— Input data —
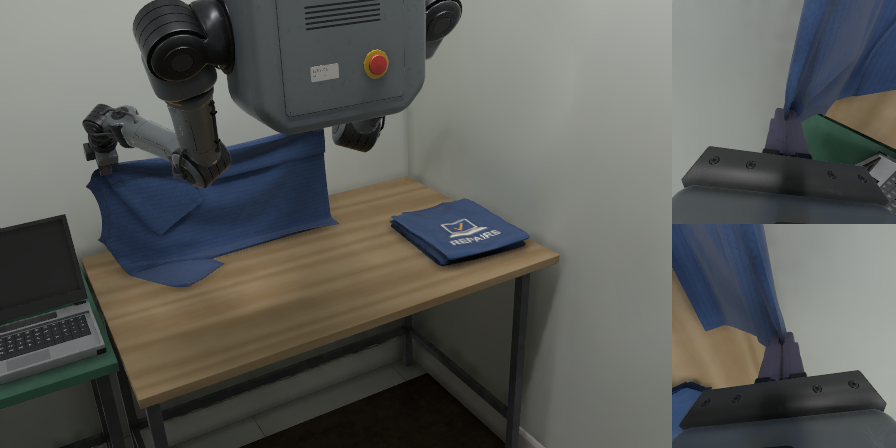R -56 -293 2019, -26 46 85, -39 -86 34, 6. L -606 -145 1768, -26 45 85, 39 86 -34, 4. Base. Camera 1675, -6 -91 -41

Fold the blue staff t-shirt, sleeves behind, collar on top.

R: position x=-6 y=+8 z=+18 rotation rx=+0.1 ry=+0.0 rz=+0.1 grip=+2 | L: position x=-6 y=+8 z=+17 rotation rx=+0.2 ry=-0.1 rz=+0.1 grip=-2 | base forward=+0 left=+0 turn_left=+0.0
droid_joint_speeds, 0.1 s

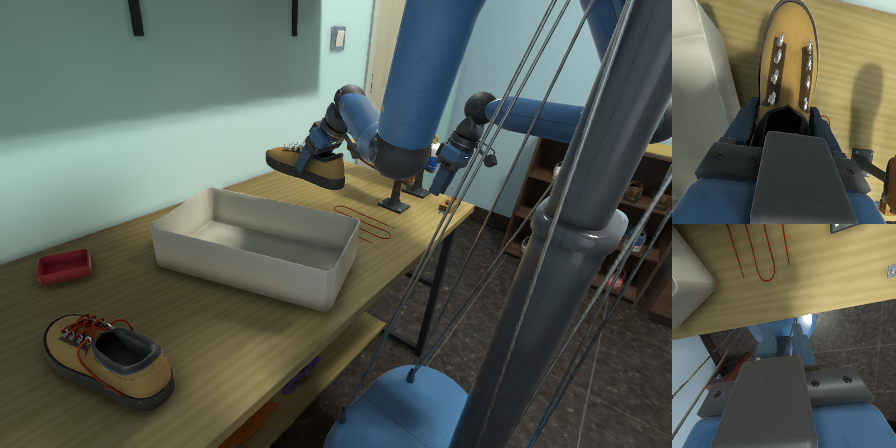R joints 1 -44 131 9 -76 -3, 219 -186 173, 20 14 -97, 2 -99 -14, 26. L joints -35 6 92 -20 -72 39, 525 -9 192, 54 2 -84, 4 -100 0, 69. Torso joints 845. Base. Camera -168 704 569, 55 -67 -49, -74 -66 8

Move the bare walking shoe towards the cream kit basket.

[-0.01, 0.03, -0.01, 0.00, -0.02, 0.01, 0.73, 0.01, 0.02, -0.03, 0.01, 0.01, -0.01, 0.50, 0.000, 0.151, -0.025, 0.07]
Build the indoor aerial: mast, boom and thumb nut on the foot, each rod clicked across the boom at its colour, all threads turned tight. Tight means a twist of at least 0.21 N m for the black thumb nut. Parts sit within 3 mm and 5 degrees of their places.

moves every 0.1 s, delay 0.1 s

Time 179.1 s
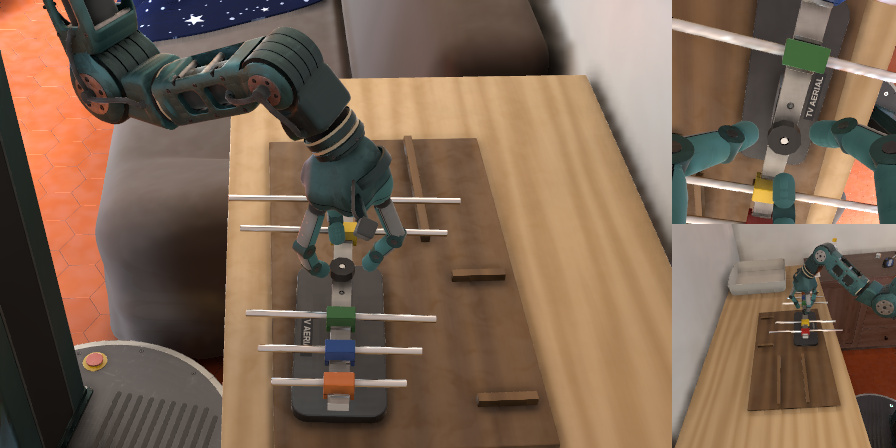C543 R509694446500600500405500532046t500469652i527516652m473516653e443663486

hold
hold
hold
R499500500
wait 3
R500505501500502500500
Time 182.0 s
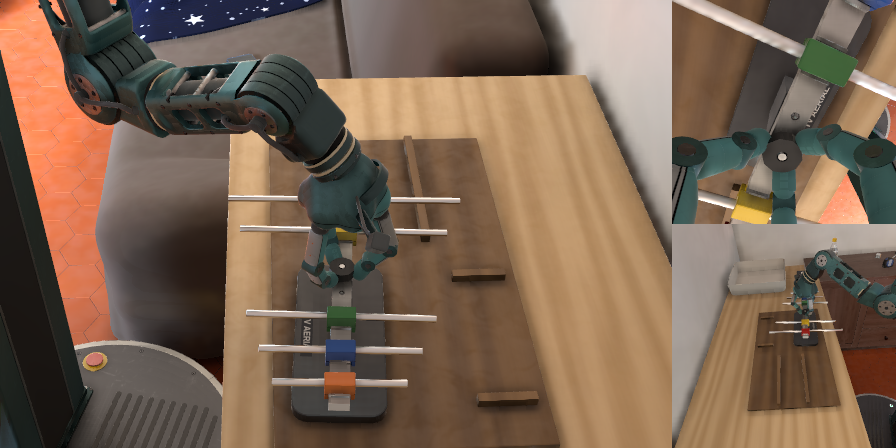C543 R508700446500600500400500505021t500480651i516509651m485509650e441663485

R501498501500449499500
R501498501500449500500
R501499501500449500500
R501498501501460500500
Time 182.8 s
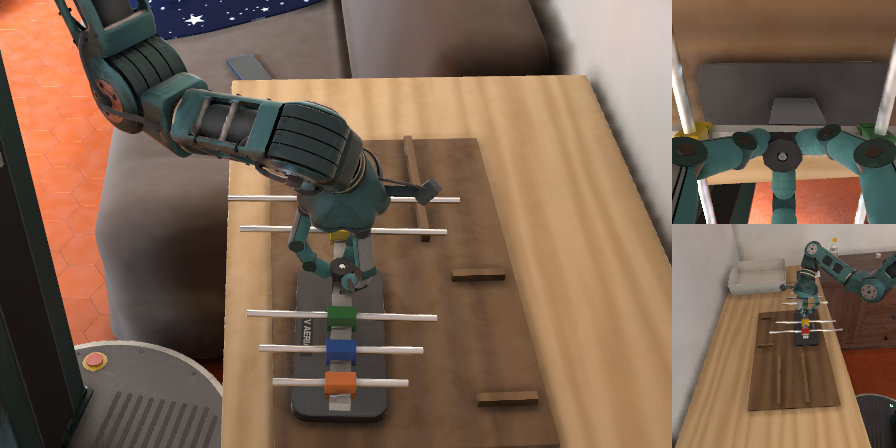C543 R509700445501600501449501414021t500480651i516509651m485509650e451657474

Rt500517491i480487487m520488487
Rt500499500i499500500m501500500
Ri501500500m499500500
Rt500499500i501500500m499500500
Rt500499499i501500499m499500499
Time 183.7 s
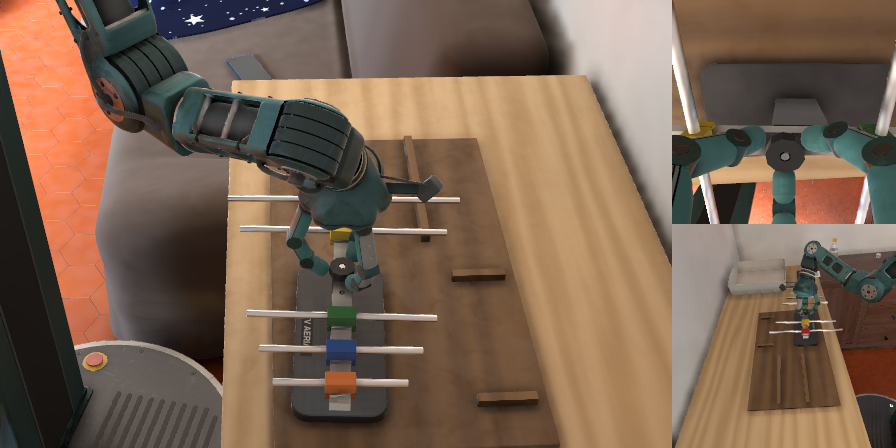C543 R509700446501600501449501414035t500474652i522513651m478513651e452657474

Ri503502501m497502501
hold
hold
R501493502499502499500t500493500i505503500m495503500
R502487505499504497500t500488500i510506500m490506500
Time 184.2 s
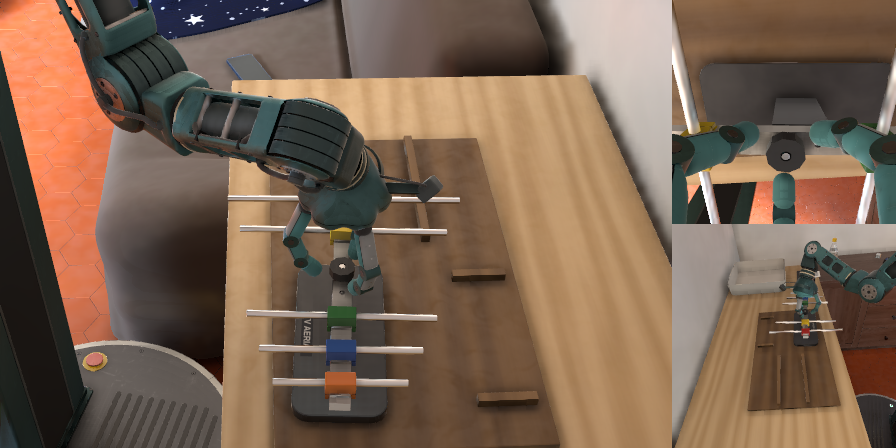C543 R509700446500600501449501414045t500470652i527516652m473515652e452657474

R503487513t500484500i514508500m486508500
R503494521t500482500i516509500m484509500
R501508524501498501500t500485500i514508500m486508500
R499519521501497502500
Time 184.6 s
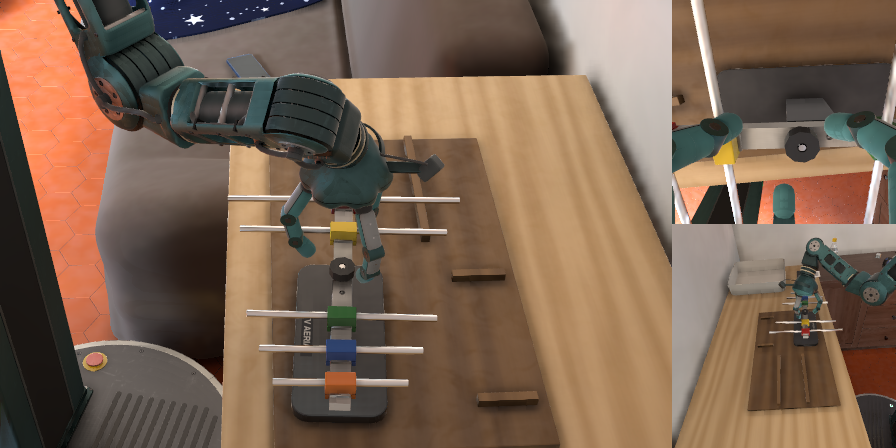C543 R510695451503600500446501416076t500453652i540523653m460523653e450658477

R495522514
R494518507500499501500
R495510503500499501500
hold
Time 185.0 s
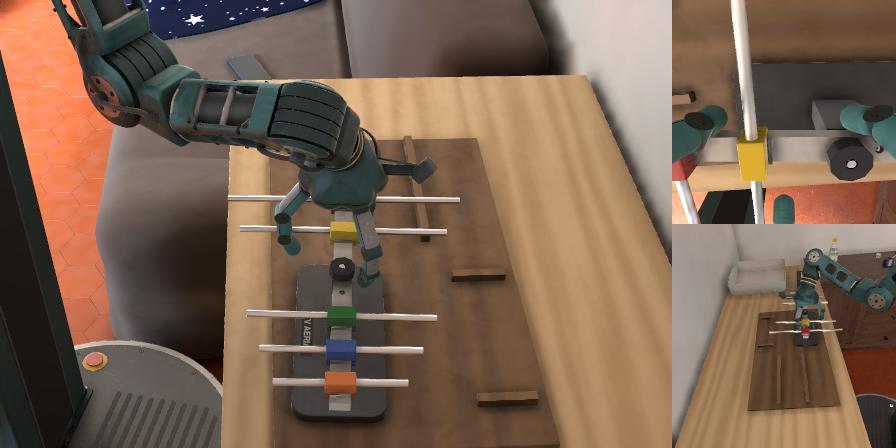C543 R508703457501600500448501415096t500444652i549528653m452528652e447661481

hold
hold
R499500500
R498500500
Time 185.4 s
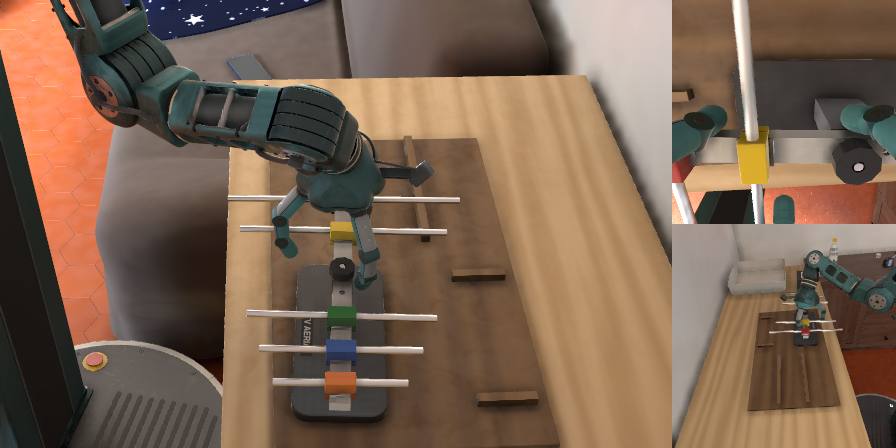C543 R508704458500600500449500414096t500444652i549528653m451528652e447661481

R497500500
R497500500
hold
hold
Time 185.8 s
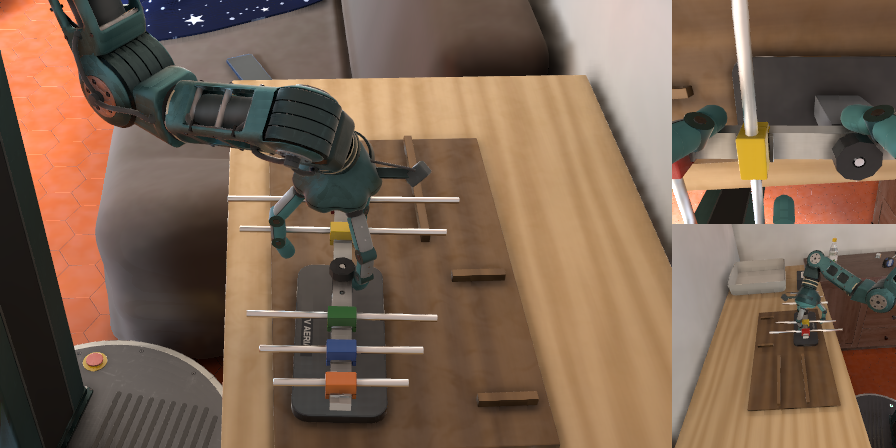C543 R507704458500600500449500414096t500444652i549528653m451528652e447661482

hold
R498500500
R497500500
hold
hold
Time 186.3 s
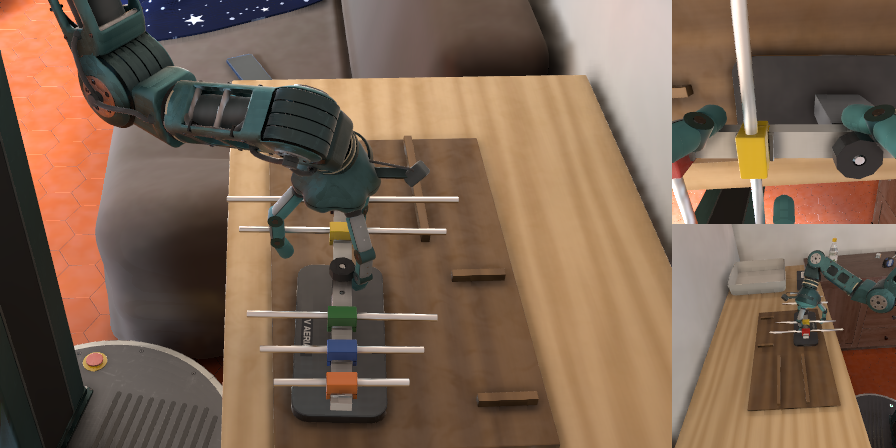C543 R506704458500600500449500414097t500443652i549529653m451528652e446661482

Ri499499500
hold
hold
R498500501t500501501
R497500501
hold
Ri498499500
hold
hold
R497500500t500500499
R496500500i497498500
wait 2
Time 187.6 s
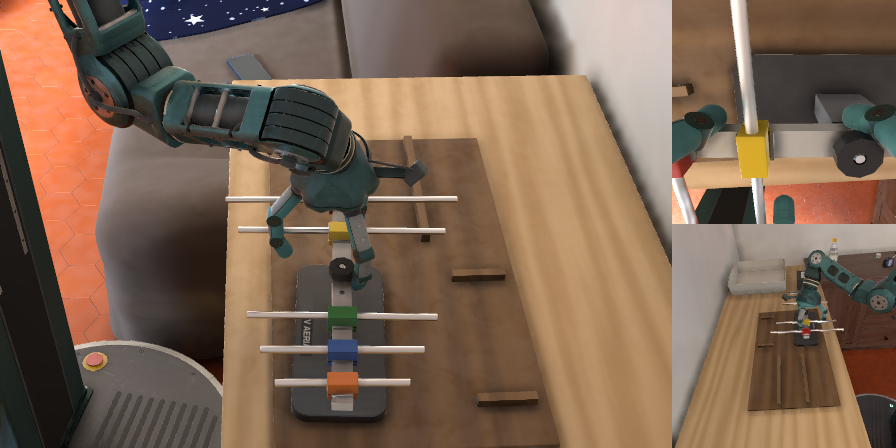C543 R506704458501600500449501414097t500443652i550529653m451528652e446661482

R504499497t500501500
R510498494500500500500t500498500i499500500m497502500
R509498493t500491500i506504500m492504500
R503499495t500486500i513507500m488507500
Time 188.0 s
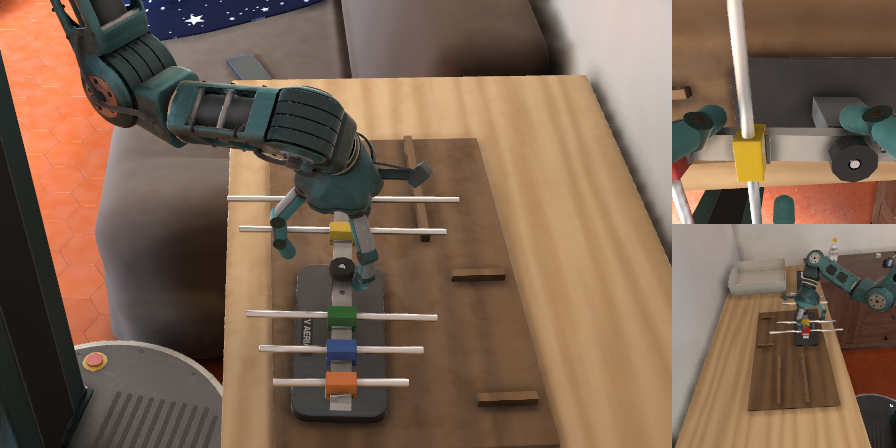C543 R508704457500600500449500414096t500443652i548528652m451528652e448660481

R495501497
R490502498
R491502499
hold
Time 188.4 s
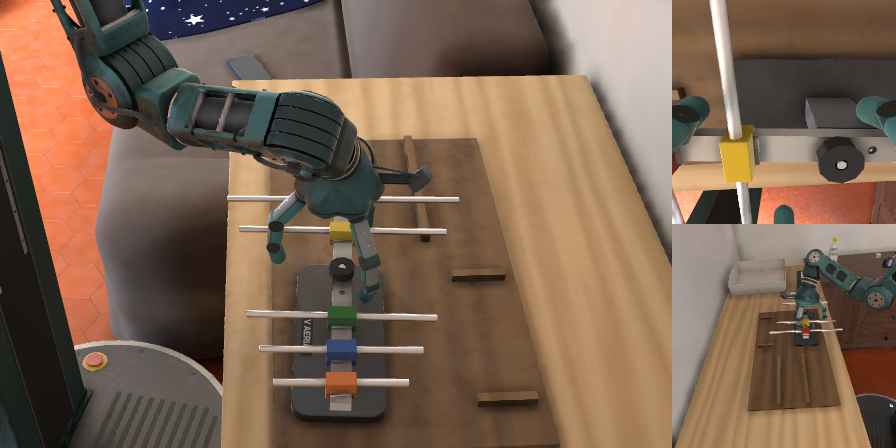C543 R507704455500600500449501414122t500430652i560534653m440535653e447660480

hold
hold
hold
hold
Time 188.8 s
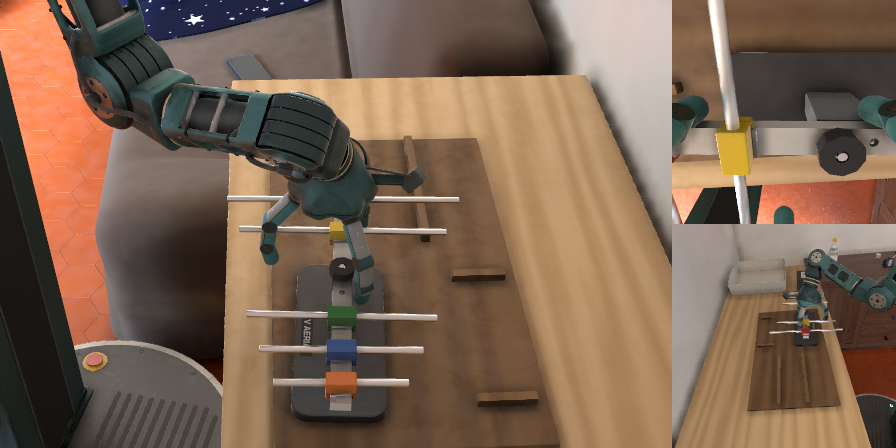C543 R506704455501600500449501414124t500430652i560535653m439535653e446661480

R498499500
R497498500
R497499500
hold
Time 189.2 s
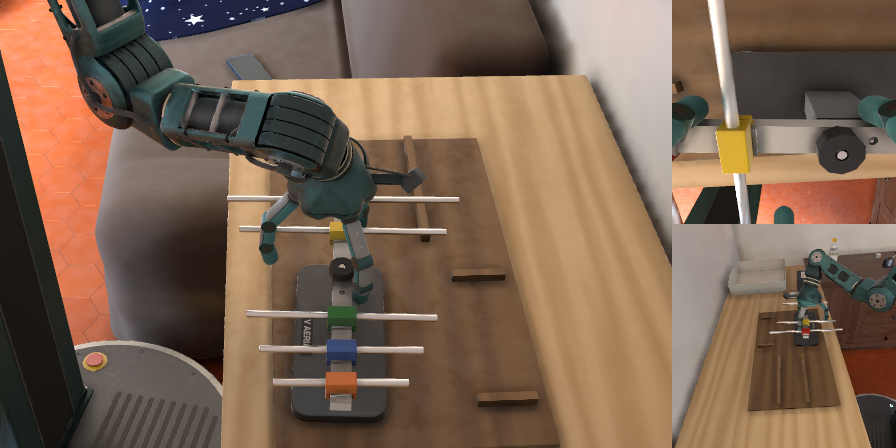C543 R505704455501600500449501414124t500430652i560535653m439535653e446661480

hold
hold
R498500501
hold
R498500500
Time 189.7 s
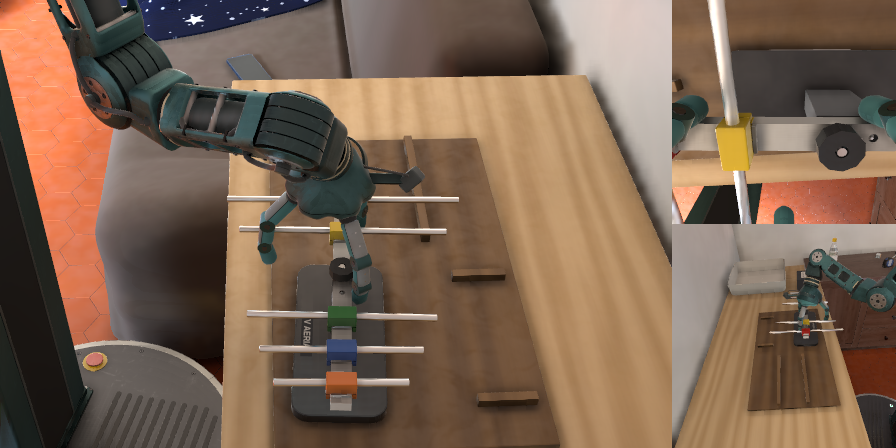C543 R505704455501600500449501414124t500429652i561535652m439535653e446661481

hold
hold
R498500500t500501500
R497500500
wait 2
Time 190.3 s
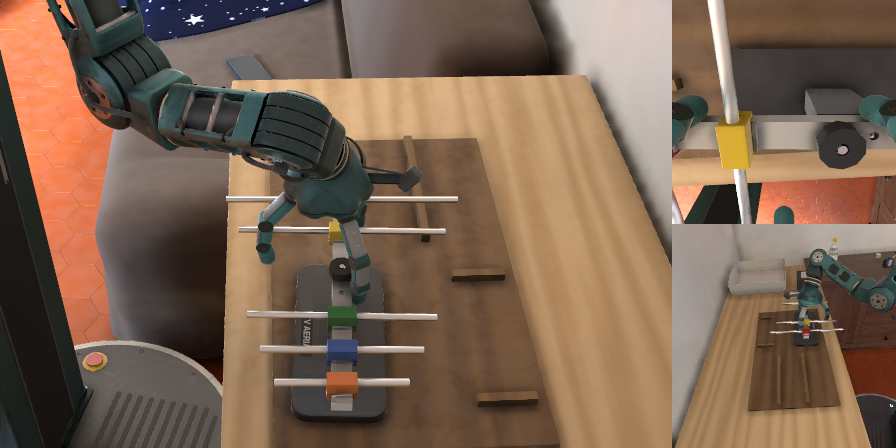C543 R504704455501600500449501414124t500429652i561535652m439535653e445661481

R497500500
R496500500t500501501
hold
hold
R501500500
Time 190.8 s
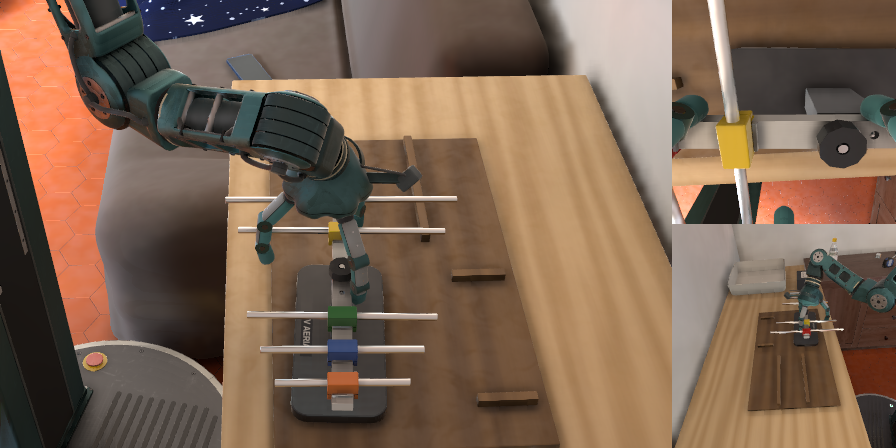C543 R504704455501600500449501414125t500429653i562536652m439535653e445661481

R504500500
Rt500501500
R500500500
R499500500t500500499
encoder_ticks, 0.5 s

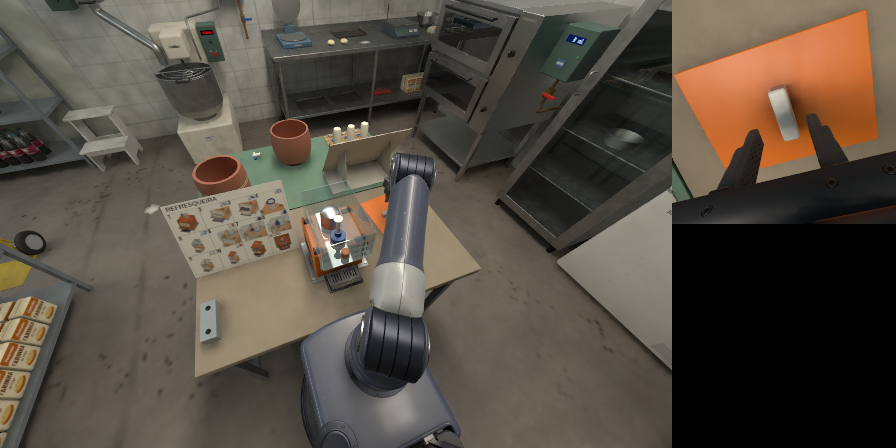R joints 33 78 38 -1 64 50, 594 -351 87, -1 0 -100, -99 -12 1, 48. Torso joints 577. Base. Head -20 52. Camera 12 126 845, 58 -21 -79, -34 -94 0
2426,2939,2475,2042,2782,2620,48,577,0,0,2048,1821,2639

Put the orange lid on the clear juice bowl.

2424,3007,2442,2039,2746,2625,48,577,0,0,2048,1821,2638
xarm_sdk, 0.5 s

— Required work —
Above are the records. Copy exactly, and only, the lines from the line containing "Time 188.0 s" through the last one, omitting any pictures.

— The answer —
Time 188.0 s
C543 R508704457500600500449500414096t500443652i548528652m451528652e448660481

R495501497
R490502498
R491502499
hold
Time 188.4 s
C543 R507704455500600500449501414122t500430652i560534653m440535653e447660480

hold
hold
hold
hold
Time 188.8 s
C543 R506704455501600500449501414124t500430652i560535653m439535653e446661480

R498499500
R497498500
R497499500
hold
Time 189.2 s
C543 R505704455501600500449501414124t500430652i560535653m439535653e446661480

hold
hold
R498500501
hold
R498500500
Time 189.7 s
C543 R505704455501600500449501414124t500429652i561535652m439535653e446661481

hold
hold
R498500500t500501500
R497500500
wait 2
Time 190.3 s
C543 R504704455501600500449501414124t500429652i561535652m439535653e445661481

R497500500
R496500500t500501501
hold
hold
R501500500
Time 190.8 s
C543 R504704455501600500449501414125t500429653i562536652m439535653e445661481

R504500500
Rt500501500
R500500500
R499500500t500500499
encoder_ticks, 0.5 s

R joints 33 78 38 -1 64 50, 594 -351 87, -1 0 -100, -99 -12 1, 48. Torso joints 577. Base. Head -20 52. Camera 12 126 845, 58 -21 -79, -34 -94 0
2426,2939,2475,2042,2782,2620,48,577,0,0,2048,1821,2639

Put the orange lid on the clear juice bowl.

2424,3007,2442,2039,2746,2625,48,577,0,0,2048,1821,2638
xarm_sdk, 0.5 s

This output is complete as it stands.